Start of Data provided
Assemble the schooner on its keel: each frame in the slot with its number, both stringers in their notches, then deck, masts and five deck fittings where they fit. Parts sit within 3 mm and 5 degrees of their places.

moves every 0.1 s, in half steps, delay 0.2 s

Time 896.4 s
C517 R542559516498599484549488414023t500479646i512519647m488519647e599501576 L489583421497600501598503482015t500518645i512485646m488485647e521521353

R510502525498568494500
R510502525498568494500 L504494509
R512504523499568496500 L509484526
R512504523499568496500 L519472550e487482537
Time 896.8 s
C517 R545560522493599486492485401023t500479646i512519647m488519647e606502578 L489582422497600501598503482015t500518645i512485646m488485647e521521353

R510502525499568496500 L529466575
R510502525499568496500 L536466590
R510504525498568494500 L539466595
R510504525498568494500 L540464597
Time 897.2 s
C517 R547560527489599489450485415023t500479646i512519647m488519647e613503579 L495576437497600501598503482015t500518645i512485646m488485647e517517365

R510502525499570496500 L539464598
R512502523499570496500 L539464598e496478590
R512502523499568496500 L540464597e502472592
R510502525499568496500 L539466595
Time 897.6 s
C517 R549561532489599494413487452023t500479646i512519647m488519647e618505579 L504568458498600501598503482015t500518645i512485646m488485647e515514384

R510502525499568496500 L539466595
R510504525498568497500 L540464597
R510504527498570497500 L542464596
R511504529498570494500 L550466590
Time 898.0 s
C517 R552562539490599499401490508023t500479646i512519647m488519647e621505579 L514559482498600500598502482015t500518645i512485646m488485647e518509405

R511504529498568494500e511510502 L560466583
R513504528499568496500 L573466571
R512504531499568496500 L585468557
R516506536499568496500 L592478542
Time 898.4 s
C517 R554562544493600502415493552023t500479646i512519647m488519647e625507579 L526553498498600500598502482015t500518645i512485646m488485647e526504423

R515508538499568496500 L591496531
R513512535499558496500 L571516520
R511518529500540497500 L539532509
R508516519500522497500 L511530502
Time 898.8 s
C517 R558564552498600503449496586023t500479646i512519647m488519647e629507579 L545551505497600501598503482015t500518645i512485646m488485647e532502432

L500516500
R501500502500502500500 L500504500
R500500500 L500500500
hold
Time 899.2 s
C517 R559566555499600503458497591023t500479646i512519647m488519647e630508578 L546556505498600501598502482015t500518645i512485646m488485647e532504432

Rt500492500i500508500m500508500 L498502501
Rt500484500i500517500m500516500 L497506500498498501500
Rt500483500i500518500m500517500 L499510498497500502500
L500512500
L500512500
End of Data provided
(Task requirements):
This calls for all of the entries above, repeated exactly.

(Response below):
Assemble the schooner on its keel: each frame in the slot with its number, both stringers in their notches, then deck, masts and five deck fittings where they fit. Parts sit within 3 mm and 5 degrees of their places.

moves every 0.1 s, in half steps, delay 0.2 s

Time 896.4 s
C517 R542559516498599484549488414023t500479646i512519647m488519647e599501576 L489583421497600501598503482015t500518645i512485646m488485647e521521353

R510502525498568494500
R510502525498568494500 L504494509
R512504523499568496500 L509484526
R512504523499568496500 L519472550e487482537
Time 896.8 s
C517 R545560522493599486492485401023t500479646i512519647m488519647e606502578 L489582422497600501598503482015t500518645i512485646m488485647e521521353

R510502525499568496500 L529466575
R510502525499568496500 L536466590
R510504525498568494500 L539466595
R510504525498568494500 L540464597
Time 897.2 s
C517 R547560527489599489450485415023t500479646i512519647m488519647e613503579 L495576437497600501598503482015t500518645i512485646m488485647e517517365

R510502525499570496500 L539464598
R512502523499570496500 L539464598e496478590
R512502523499568496500 L540464597e502472592
R510502525499568496500 L539466595
Time 897.6 s
C517 R549561532489599494413487452023t500479646i512519647m488519647e618505579 L504568458498600501598503482015t500518645i512485646m488485647e515514384

R510502525499568496500 L539466595
R510504525498568497500 L540464597
R510504527498570497500 L542464596
R511504529498570494500 L550466590
Time 898.0 s
C517 R552562539490599499401490508023t500479646i512519647m488519647e621505579 L514559482498600500598502482015t500518645i512485646m488485647e518509405

R511504529498568494500e511510502 L560466583
R513504528499568496500 L573466571
R512504531499568496500 L585468557
R516506536499568496500 L592478542
Time 898.4 s
C517 R554562544493600502415493552023t500479646i512519647m488519647e625507579 L526553498498600500598502482015t500518645i512485646m488485647e526504423

R515508538499568496500 L591496531
R513512535499558496500 L571516520
R511518529500540497500 L539532509
R508516519500522497500 L511530502
Time 898.8 s
C517 R558564552498600503449496586023t500479646i512519647m488519647e629507579 L545551505497600501598503482015t500518645i512485646m488485647e532502432

L500516500
R501500502500502500500 L500504500
R500500500 L500500500
hold
Time 899.2 s
C517 R559566555499600503458497591023t500479646i512519647m488519647e630508578 L546556505498600501598502482015t500518645i512485646m488485647e532504432

Rt500492500i500508500m500508500 L498502501
Rt500484500i500517500m500516500 L497506500498498501500
Rt500483500i500518500m500517500 L499510498497500502500
L500512500
L500512500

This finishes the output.